The following steps must be performed in practice to generate the database using this model:

1. A file specifying the initial state of particles must be created. This is done using the notebook generate_inlets_file.ipynb.

2. Generation of the stochastic particles dataset. The particles are evolved in time and the raw states are stored. The entire set of encountered states is stored in databases_states.csv. For ML purposes, the files X_dtb.csv and Y_dtb.csv are also created and contain the raw temperature and mass fractions at time $t$ and corresponding $t+dt$, respectively. The parameters for the dataset generation must be specified in the script generate_stoch_dtb.py found in the scripts folder. The script may be launched on multiple processors using MPI:

mpirun -n nb_procs python generate_stoch_dtb.py

3. The raw ML database, composed of X_dtb.csv and Y_dtb.csv, must be processed. This includes an eventual transformation of the data (log, Box-Cox, etc...), the possible use of differences $Y_k(t+dt)-Y_k(t)$ as ANN outputs instead of $Y_k(t+dt)$, the clustering of the dataset and the splitting into training/validation datasets. Note that the standardization is performed later, at the ANN model generation stage. This step generates folders cluster{i}, $i=1..N_c$ where $N_c$ is the number of data clusters. In each folder, the files X_train.csv, X_val.csv, Y_train.csv and Y_val.csv are stored. The processing may be launched using the notebook generate_ML_dtb.ipynb, where all input parameters are specified.

Additionaly, a module for post-processing and analyzing the stochastic particles database is provided. An exemple of use is presented in notebook post_processing_stoch_reac.ipynb. If necessary, additional functions may be coded in ai_reacting_flows/stochastic_reactors_data_gen/post_processing.py.

ANN model generation

The ai_reacting_flows package considers the use of ANN as surrogates for chemistry computation. In particular, the final aim is to find best ANN parameters $p$ such that $Y_k(t+dt)=ANN_p(Y_k(t))$. However, alternative techniques such as random forest could be easily integrated in the code if needed.

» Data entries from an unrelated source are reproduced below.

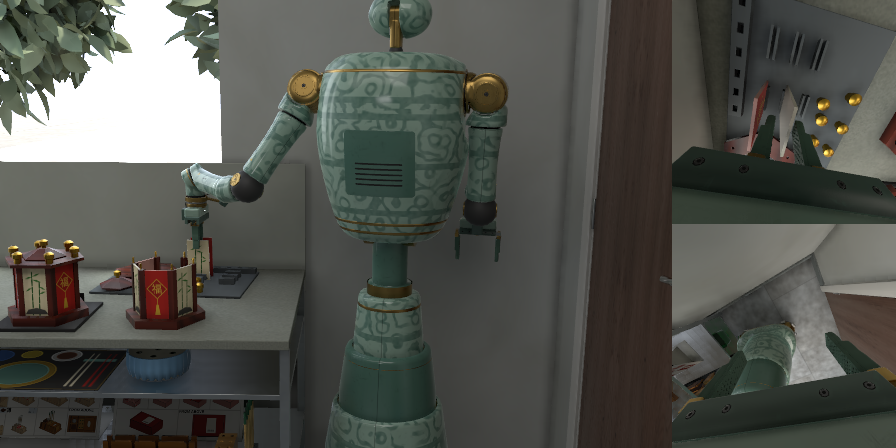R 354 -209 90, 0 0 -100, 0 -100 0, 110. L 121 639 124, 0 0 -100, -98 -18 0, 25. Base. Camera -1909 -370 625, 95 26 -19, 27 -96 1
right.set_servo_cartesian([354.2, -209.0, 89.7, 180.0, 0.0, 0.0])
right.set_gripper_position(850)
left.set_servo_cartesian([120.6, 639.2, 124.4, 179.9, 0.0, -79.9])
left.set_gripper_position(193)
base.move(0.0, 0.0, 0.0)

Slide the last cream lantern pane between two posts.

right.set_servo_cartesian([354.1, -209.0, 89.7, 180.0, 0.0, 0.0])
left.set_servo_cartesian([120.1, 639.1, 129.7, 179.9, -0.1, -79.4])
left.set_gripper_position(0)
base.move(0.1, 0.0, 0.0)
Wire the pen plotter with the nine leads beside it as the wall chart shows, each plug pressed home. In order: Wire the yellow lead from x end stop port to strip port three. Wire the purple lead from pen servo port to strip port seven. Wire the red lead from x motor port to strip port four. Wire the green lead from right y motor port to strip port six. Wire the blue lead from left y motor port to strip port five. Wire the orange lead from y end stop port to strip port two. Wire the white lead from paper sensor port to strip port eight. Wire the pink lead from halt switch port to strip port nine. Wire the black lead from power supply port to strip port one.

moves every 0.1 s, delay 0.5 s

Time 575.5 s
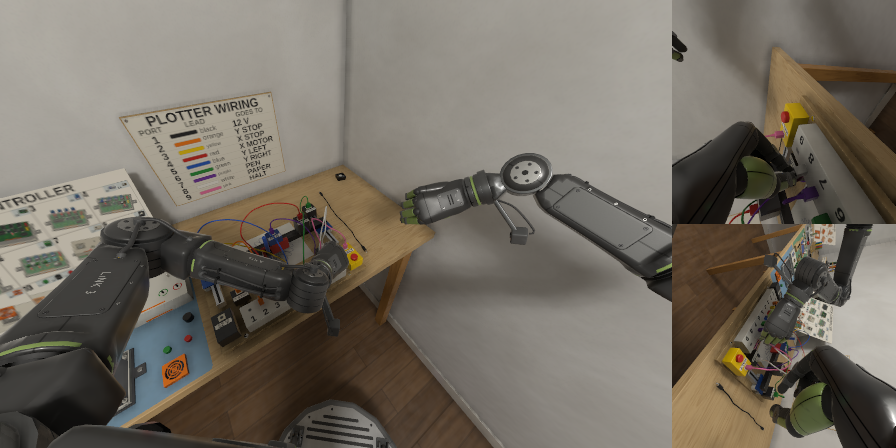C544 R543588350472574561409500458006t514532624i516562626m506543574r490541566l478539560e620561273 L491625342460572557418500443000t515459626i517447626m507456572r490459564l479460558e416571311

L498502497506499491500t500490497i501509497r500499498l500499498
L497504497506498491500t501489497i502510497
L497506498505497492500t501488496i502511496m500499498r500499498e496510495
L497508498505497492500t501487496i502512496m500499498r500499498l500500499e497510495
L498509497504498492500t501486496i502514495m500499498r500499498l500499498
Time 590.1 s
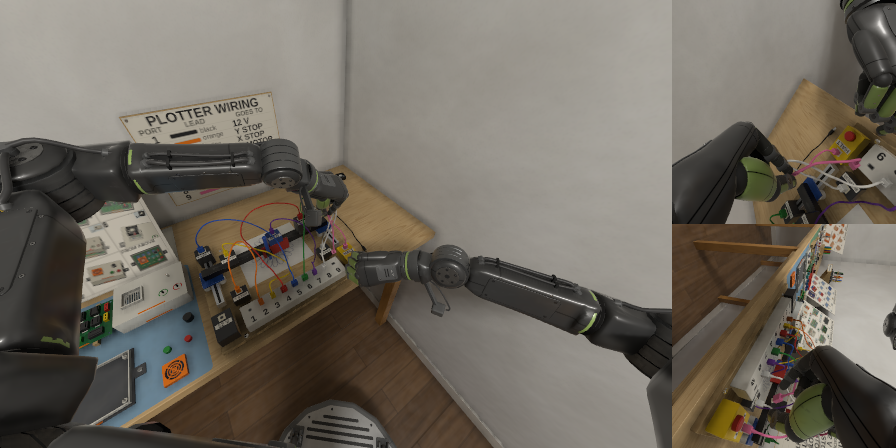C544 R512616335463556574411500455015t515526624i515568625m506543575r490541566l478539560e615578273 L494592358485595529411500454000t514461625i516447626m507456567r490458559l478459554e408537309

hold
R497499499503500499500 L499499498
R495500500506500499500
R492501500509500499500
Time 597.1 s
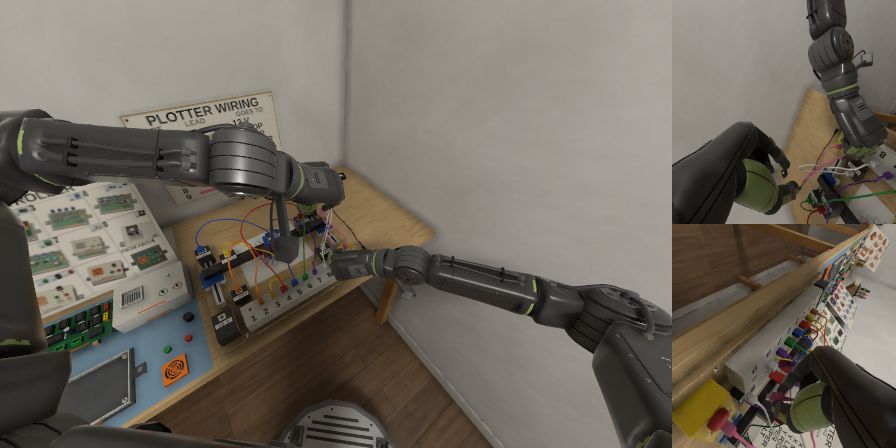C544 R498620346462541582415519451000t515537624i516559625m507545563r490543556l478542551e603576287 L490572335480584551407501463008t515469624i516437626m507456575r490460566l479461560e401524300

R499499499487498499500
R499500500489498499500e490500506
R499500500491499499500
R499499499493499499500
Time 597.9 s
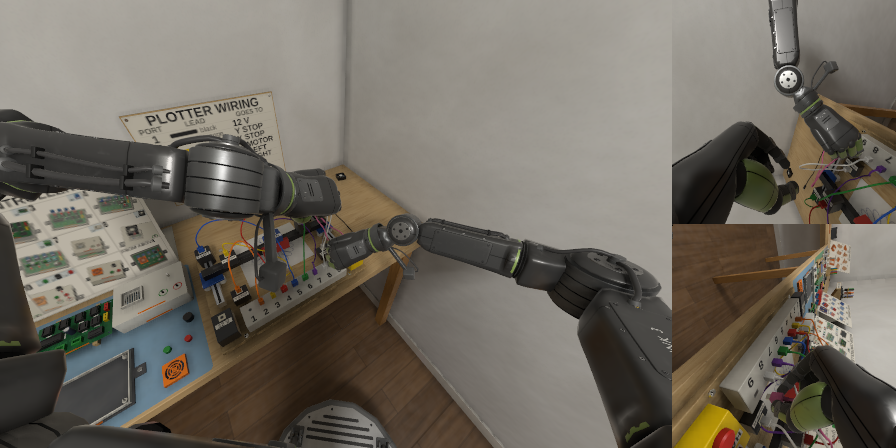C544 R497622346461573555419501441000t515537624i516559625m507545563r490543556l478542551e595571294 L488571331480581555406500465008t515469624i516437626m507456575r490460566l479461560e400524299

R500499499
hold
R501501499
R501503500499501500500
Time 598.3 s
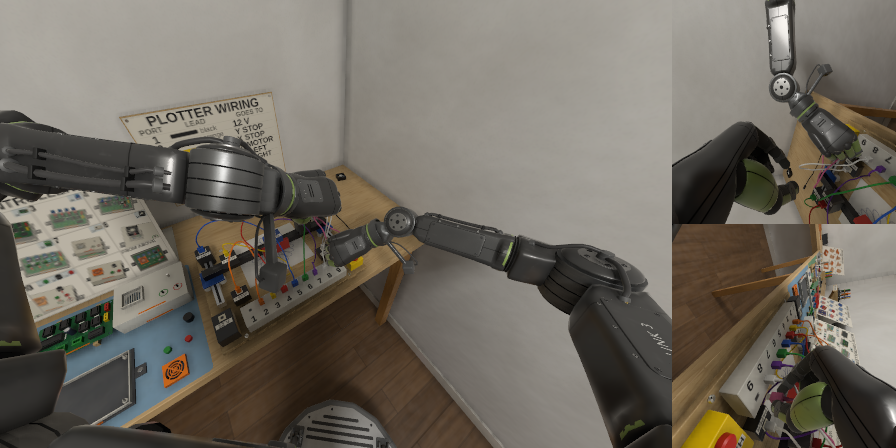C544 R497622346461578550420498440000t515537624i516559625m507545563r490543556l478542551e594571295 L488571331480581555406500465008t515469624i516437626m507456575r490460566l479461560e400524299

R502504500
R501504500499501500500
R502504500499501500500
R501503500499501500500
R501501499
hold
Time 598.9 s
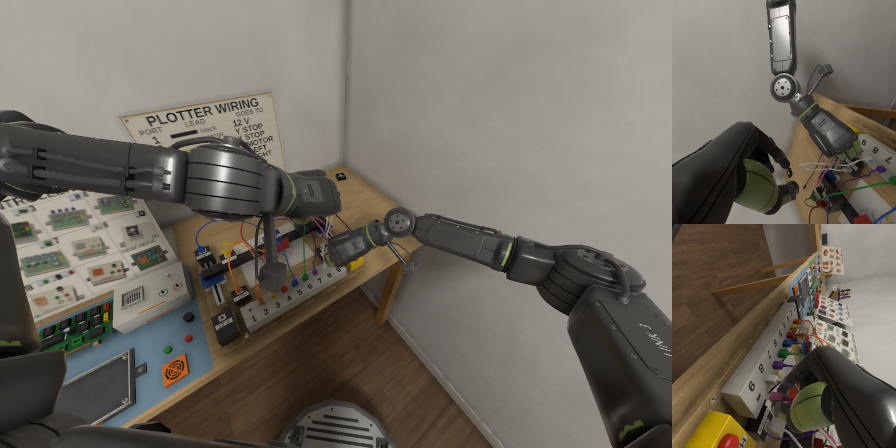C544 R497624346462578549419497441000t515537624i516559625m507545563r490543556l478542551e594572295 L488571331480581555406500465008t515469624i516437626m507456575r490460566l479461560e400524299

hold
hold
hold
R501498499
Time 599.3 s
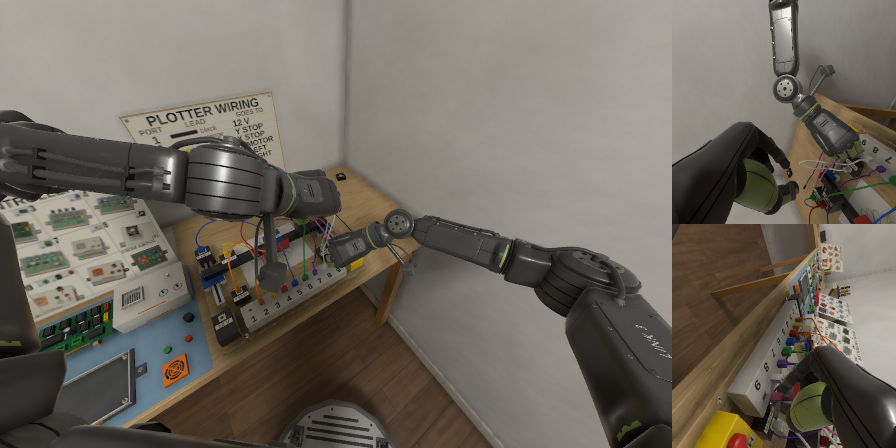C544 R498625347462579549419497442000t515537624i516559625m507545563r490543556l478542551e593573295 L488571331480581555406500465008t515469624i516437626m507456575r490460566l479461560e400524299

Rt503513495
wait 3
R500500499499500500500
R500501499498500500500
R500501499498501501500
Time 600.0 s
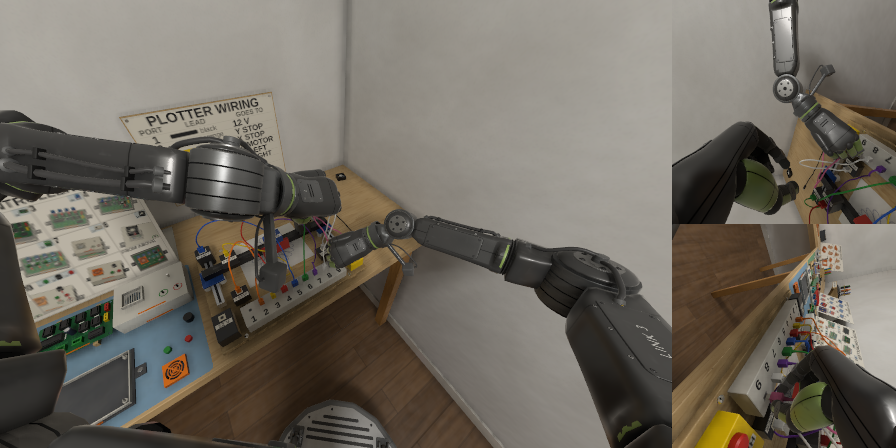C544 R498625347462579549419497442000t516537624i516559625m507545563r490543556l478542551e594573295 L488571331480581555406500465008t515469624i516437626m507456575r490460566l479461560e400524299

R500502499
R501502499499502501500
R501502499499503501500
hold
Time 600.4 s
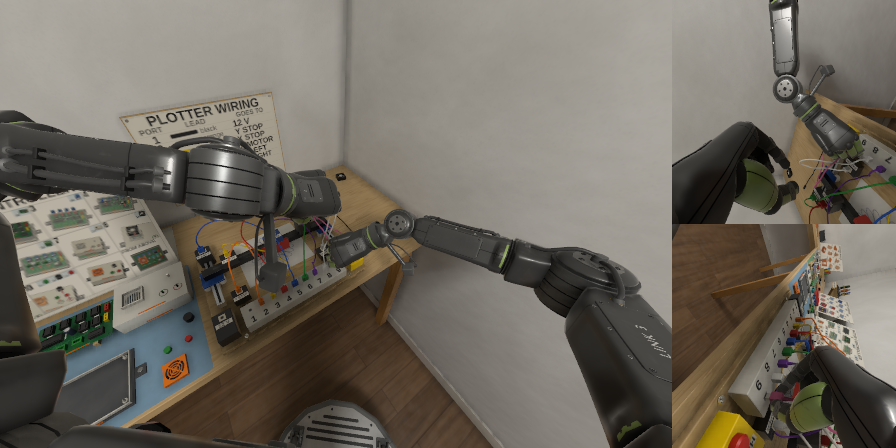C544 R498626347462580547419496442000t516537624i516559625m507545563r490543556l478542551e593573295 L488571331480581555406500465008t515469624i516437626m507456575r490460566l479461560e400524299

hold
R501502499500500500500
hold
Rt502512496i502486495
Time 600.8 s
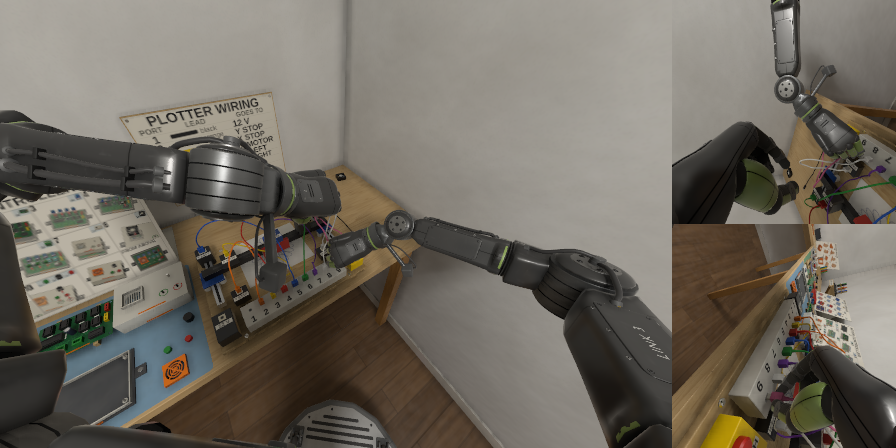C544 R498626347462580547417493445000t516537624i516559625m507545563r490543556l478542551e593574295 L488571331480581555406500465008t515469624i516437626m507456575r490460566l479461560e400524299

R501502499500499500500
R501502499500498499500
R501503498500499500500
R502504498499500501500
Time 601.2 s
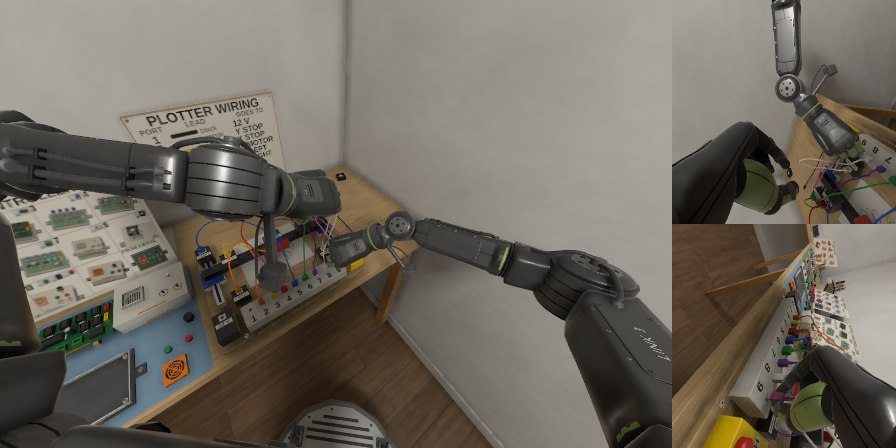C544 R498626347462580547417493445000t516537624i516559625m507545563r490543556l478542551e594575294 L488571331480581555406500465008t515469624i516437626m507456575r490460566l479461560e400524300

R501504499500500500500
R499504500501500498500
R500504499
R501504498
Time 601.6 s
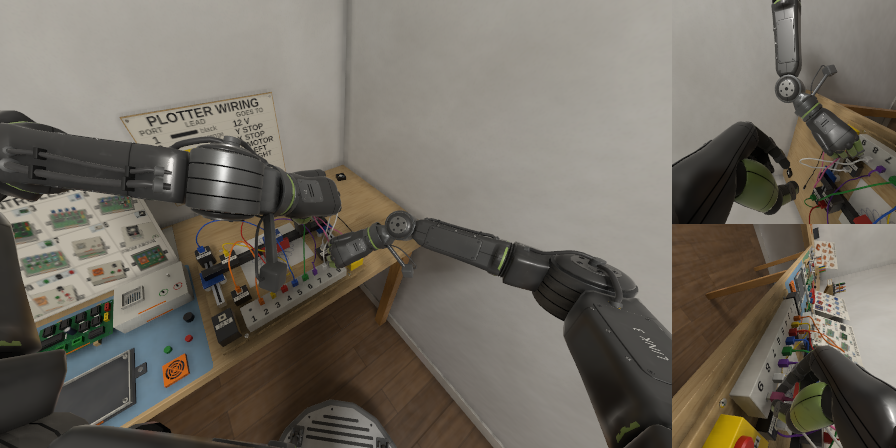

An example of model generation may be found in the notebook ann_model_learning.ipynb.

Simple model testing

Some functions have been implemented to give the ability to the user to perform ANN model evaluation on simple setups. The tests are defined in the class ModelTesting, and other configurations might be added in the class if necessary. The tests currently available are the following:

• Combustion: 0-D homogeneous mixture ignition
• Combustion: 1-D premixed flame reaction rate

An example on how to read a model and test it on these simple setups is provided in notebook ann_model_testing.ipynb.